Further, although failure to read required course materials is problematic across a variety of subjects, the importance of learning from course readings is crucial for future elementary educators because they will be charged with teaching students to read and learn from texts. The problem here is two-fold. If teachers are not completing assigned readings in literacy preparation courses designed to teach students how to read, future teachers may not gain the necessary skill set they are entrusted to teach their students: how to comprehend and learn from texts. Additionally, future teachers may miss out on necessary content about teaching students to read because they themselves are unable or unmotivated to learn from texts.

Key Terms in this Chapter

Meme: A humorous picture, video, or other piece of text that is copied with slight variations and shared by internet users.

Conversational Framework: Represents the different roles played by teachers and learners. This framework asserts that teaching is a dialogue, and shows what it takes to learn, using the ideas of instructionism, social learning, constructionism, and collaborative learning.

Motivation: One’s direction towards a specific behavior.

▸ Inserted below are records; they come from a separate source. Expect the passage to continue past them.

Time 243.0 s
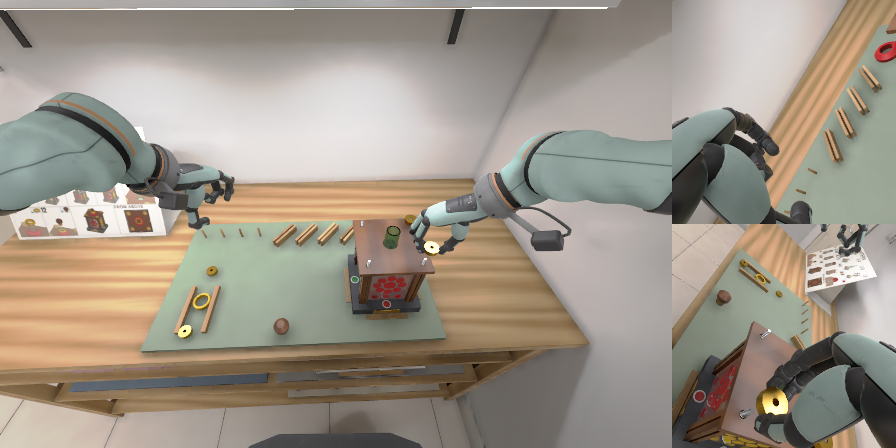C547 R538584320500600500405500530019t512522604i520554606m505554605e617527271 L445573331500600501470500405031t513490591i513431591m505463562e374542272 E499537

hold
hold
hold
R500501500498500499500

Reading Response: Examining, explaining, and defending your personal reaction to a text.

Technology Tool: An electronic, digital, or physical tool that can expand the ability to perform specific tasks or to create products.

Hashtag: A word or phrase proceeded after the hash sigh (#) used on social media to identify messages on specific topics.

Constructivism: A learning theory that suggests humans construct knowledge and meaning through interaction with each other.